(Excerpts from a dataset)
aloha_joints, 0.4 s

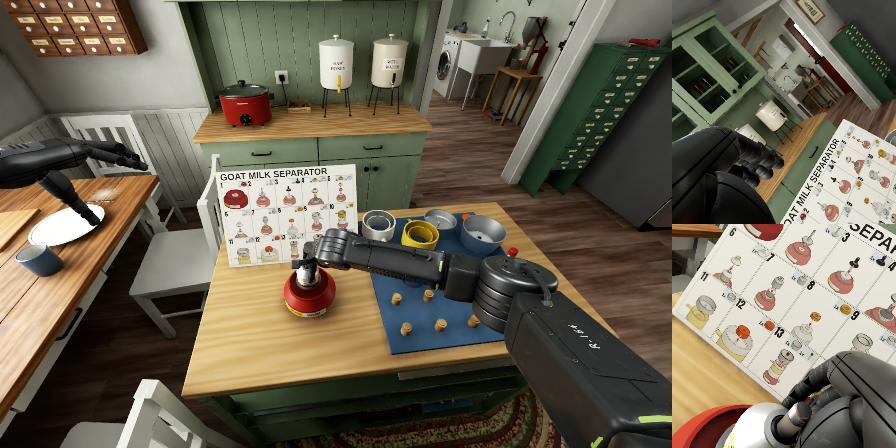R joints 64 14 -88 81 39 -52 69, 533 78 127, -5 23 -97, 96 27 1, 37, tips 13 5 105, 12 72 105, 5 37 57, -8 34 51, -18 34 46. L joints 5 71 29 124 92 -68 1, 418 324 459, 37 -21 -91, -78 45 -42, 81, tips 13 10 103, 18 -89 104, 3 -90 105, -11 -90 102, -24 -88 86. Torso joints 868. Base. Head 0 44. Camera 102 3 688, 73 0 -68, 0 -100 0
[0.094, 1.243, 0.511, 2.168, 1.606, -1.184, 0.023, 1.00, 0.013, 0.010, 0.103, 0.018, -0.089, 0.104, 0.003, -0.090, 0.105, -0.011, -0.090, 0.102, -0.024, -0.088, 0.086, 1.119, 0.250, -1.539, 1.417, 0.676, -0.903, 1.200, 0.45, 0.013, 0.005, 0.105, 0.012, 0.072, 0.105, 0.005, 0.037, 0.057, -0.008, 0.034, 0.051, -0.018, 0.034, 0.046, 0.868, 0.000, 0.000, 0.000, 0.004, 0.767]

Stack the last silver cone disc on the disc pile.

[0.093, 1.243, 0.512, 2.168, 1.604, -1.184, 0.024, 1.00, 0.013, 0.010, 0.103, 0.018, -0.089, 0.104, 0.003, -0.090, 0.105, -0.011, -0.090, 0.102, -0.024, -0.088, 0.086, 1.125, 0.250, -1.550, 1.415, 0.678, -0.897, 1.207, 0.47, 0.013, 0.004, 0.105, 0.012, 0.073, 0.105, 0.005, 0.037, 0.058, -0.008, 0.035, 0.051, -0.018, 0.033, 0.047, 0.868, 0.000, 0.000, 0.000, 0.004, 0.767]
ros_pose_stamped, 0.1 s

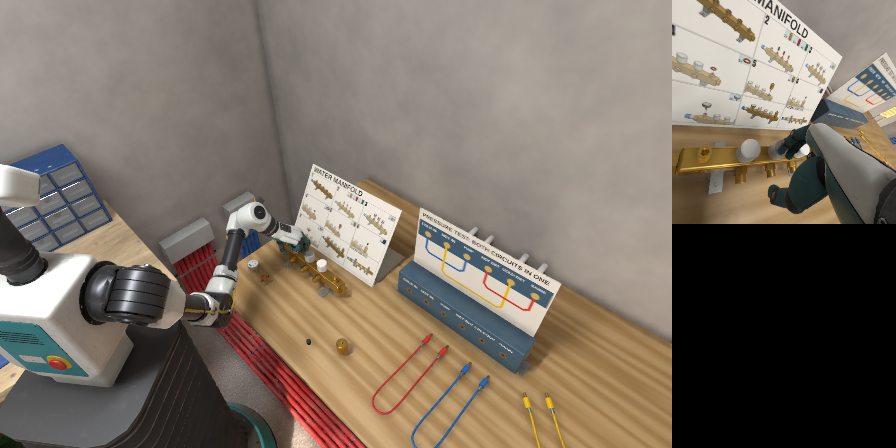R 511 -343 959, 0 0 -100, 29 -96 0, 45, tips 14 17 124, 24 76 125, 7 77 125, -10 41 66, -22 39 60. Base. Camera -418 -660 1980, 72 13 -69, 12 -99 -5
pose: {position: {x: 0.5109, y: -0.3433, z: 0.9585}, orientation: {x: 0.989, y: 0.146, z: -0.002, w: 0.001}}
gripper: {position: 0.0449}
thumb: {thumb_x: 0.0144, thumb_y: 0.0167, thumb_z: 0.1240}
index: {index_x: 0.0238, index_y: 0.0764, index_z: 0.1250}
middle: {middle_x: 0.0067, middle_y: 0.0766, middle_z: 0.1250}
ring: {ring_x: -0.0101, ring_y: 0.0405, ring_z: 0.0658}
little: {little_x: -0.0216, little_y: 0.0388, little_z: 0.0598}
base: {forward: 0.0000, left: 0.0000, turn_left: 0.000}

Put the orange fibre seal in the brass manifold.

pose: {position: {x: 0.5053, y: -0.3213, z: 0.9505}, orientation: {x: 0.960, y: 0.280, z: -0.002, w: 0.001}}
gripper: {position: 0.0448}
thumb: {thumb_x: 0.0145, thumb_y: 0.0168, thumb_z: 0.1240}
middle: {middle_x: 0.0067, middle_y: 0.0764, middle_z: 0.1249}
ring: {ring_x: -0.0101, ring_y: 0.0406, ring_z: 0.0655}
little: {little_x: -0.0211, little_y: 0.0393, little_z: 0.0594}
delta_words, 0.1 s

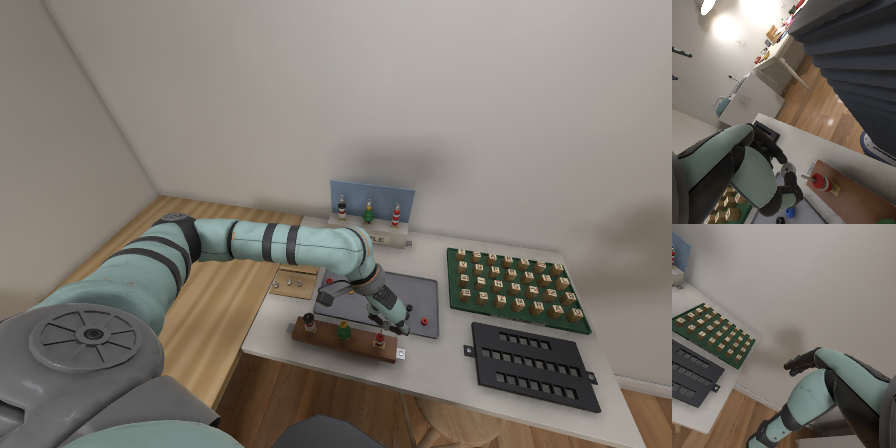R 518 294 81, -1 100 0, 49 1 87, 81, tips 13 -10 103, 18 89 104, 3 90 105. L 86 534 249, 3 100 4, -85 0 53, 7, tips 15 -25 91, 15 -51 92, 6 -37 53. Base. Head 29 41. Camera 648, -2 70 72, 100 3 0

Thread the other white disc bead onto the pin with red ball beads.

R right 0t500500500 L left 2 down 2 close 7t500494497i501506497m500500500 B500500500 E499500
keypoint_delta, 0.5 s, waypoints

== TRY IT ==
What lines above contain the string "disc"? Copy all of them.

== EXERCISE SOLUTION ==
Stack the last silver cone disc on the disc pile.
Thread the other white disc bead onto the pin with red ball beads.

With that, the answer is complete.